Today Moswi, 39, explains to anyone who will listen that in Hussein's Iraq, people are often forced to protest. Fail to obey and you become a target. You could be watched, put in jail, even killed.

Preferring to stay alive, he went along. But make no mistake, he said. It was all a show.

Al-Moswi, now a Kansas City cabdriver, fled Iraq after Hussein attacked Kuwait in 1991. He wound up in a refugee camp in Saudi Arabia, baking under the desert sun for six agonizing years. A United Nations relief agency then helped resettle him in the United States.

Today he acts as a sort of unofficial goodwill ambassador for the people of Iraq in his cab. When people find out where he's from, they have many questions.

"Most people are nice," he said. "They just want to know what's going on. I give them my phone number. If they have questions they just call me." There are exceptions, though. Once, when a male passenger learned al-Moswi was from Iraq, he said "

Oh, you are a terrorist! If I had a gun I would kill you right now, cause you're from Iraq!' But he was drunk."

Al-Moswi has no family in the United States and has never married. But he has made many friends and likes his new life here just the same.

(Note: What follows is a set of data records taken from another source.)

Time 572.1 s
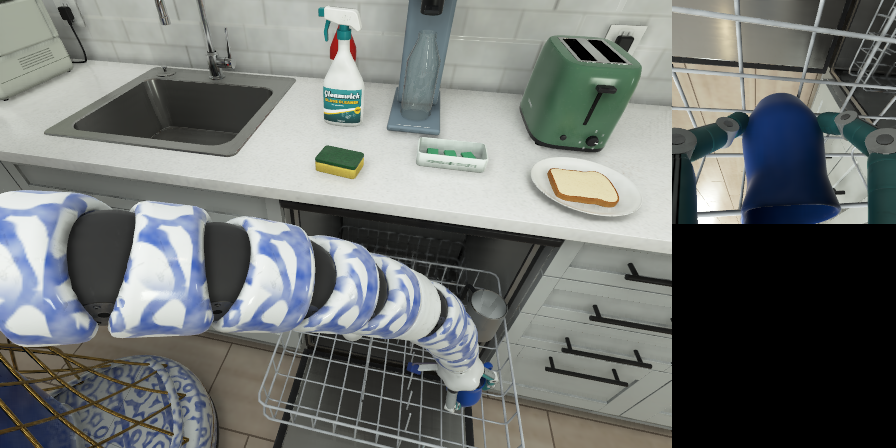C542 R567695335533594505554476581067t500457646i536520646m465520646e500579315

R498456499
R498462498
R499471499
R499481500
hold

The first place he went to in America was Chicago. It was too big, too noisy. Kansas City proved just right. Then he spent two years in St. Louis.

"I love this city," he said. "People from Kansas City are very nice."

One of his favorite places is the Al-Shawi Restaurant, at the corner of St. John Avenue and Jackson, where many Iraqi people gather. He eats there for breakfast, lunch and dinner.

"I can eat here for 3 or 4 dollars," he said.

He can also talk to his countrymen and watch news from home on the satellite.On a recent day more than a dozen men sat doing just that.

"All the people here," he said with a sweep of his hand. "Everybody, they (have had) somebody die. Maybe it's a father, a brother, an uncle. That's Saddam Hussein."

Like many refugees, he supports action in Iraq. Still, he's scared. He doesn't want innocent people to die. And he doesn't want a repeat of 1991 when the United States left Saddam Hussein in power, which lead to an internal bloodbath.

"Maybe they do the same as 1991," he said. "We hope not."